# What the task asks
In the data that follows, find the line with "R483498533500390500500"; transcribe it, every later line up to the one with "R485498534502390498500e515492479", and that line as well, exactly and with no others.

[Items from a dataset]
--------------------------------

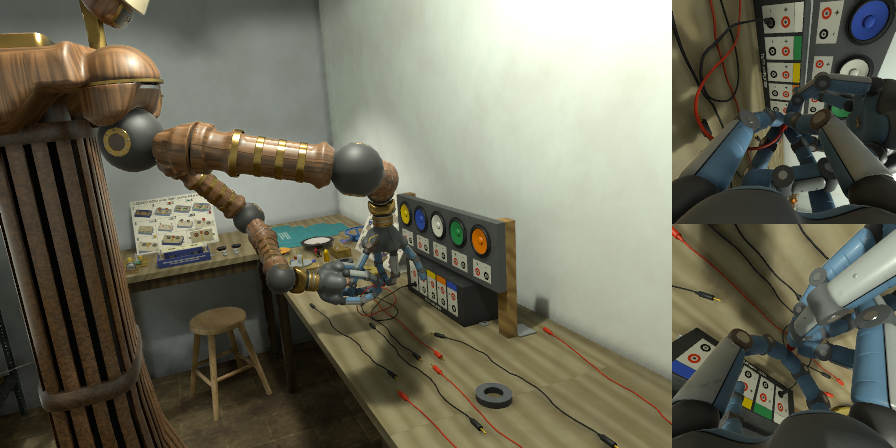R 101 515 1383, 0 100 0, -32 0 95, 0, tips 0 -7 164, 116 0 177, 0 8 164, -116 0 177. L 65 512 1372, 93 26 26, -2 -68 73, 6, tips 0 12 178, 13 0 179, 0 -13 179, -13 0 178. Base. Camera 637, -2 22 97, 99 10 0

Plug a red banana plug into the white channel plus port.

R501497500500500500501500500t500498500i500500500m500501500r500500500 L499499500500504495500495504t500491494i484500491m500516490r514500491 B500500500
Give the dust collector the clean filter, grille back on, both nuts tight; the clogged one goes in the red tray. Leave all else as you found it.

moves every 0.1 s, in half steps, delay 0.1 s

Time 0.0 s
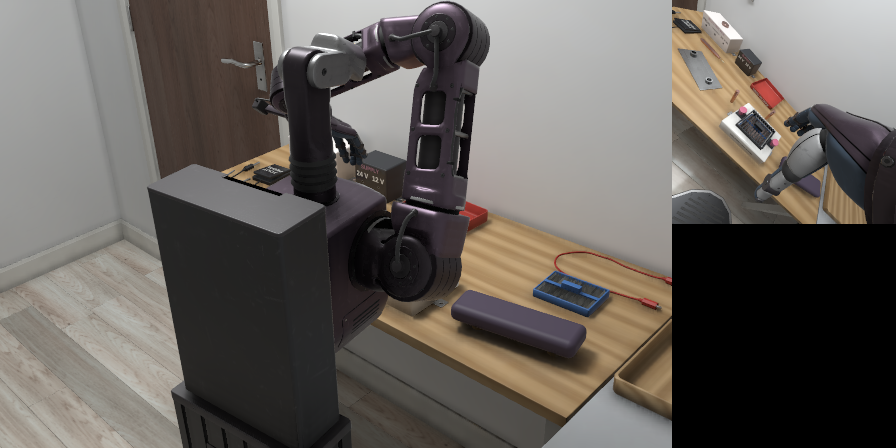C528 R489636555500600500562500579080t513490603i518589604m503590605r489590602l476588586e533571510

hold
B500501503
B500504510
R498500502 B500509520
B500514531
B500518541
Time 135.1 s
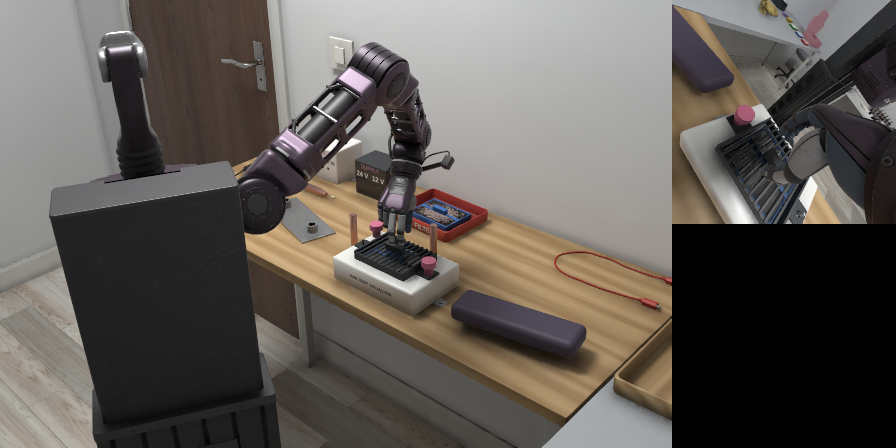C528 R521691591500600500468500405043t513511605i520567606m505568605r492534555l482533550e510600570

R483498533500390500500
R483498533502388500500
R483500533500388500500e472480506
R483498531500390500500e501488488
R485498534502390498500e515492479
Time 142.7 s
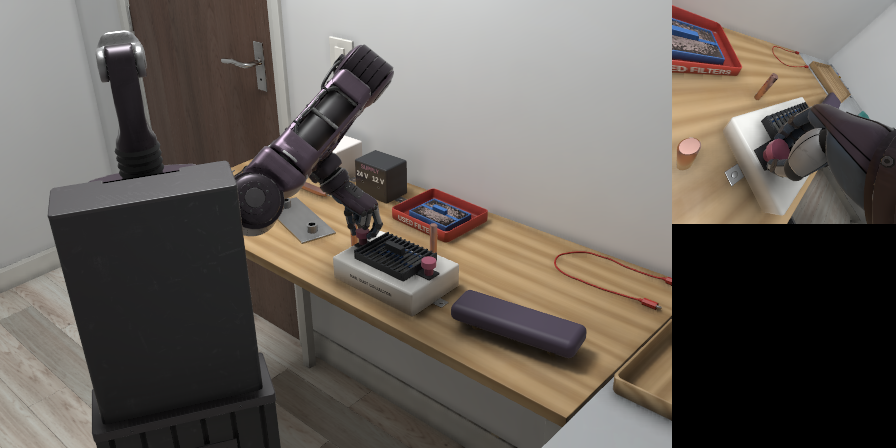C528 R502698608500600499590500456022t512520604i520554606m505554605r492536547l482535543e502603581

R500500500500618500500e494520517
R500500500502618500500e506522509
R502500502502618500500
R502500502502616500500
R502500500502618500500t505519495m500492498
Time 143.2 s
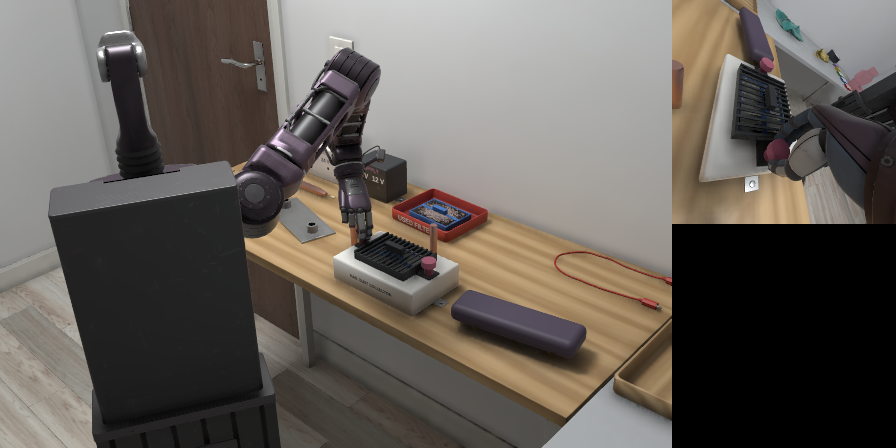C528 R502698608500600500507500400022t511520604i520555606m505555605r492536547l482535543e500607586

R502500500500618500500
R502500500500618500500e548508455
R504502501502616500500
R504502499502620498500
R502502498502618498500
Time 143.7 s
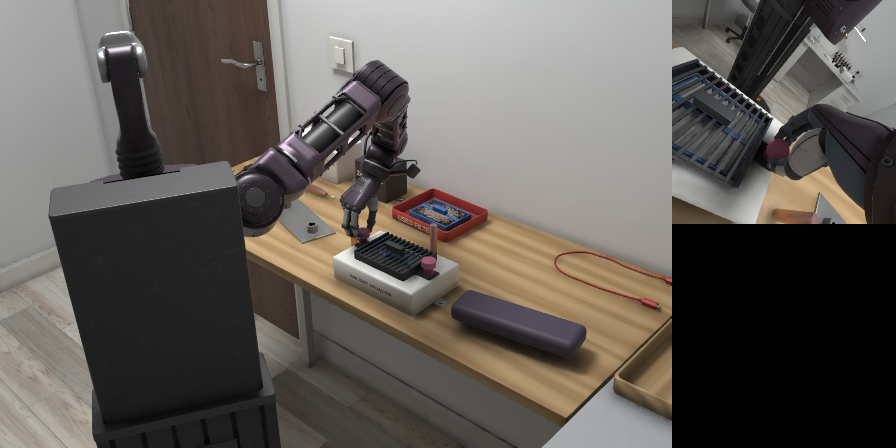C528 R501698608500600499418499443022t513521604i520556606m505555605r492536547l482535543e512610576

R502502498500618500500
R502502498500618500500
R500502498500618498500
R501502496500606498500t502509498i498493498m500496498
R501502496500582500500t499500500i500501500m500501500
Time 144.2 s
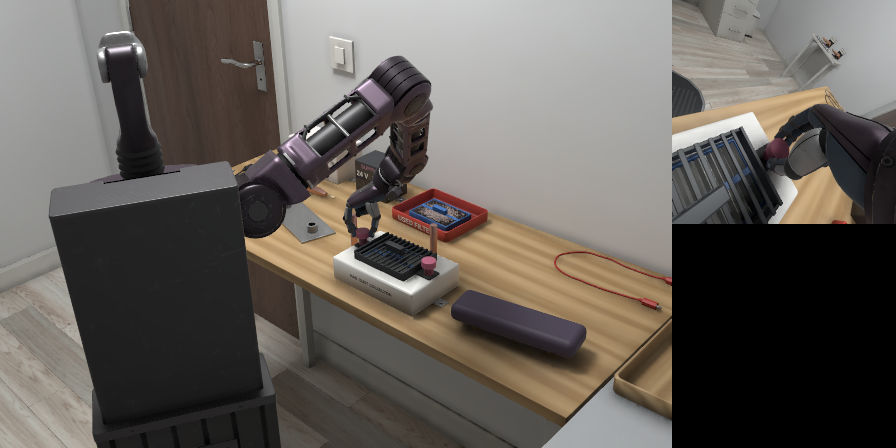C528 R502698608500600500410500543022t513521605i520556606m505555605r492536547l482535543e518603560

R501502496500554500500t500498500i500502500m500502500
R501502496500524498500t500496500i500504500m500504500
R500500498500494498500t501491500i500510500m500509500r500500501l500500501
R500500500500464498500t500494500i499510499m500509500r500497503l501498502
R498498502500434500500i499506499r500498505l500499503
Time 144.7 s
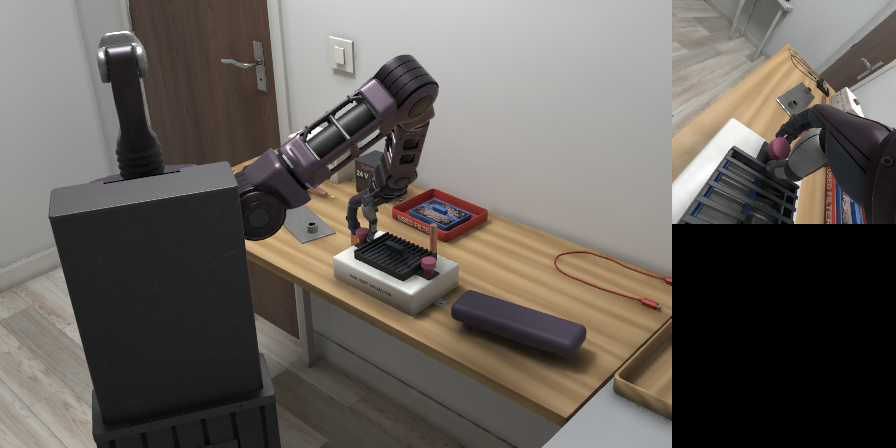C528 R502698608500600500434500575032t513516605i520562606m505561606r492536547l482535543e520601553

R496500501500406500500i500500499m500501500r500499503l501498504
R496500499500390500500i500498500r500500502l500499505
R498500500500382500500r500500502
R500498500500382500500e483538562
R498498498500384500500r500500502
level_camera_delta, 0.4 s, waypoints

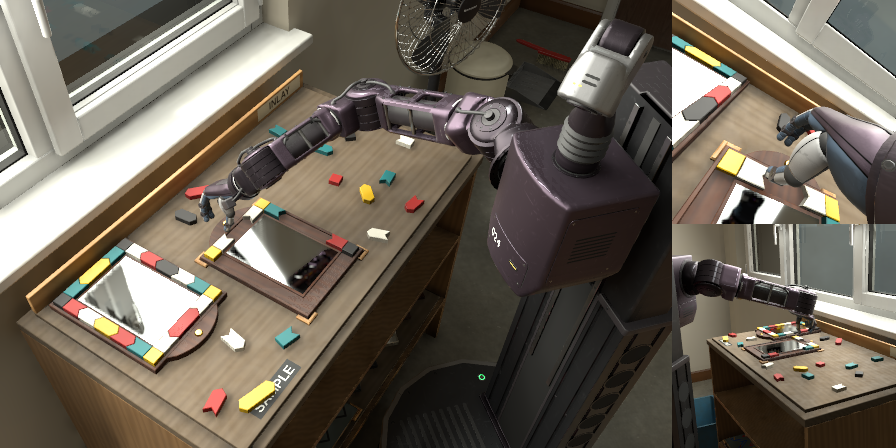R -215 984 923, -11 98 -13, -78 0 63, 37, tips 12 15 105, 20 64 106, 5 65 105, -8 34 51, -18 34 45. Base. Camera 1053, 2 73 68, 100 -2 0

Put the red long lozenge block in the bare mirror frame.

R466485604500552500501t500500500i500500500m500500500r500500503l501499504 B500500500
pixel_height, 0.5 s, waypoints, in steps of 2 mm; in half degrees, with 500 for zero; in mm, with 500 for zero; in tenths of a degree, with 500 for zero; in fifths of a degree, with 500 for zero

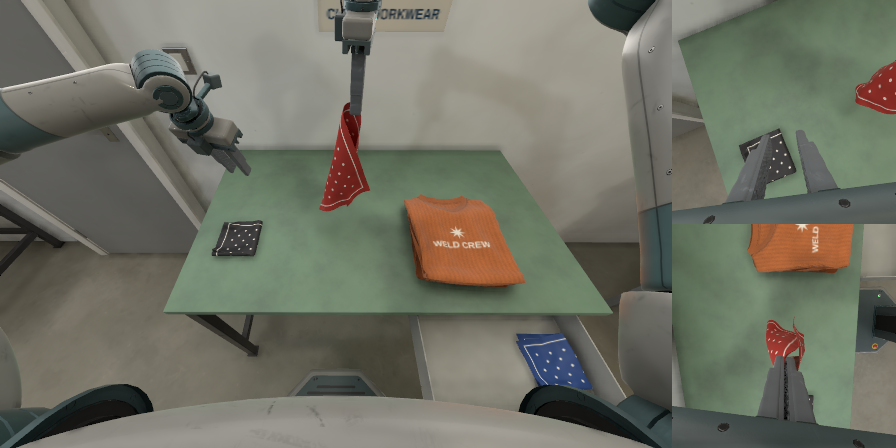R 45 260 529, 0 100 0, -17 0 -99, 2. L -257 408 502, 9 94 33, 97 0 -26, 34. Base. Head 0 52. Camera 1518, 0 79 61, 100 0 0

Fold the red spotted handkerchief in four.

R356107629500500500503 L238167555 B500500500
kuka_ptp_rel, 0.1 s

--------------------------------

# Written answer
R483498533500390500500
R483498533502388500500
R483500533500388500500e472480506
R483498531500390500500e501488488
R485498534502390498500e515492479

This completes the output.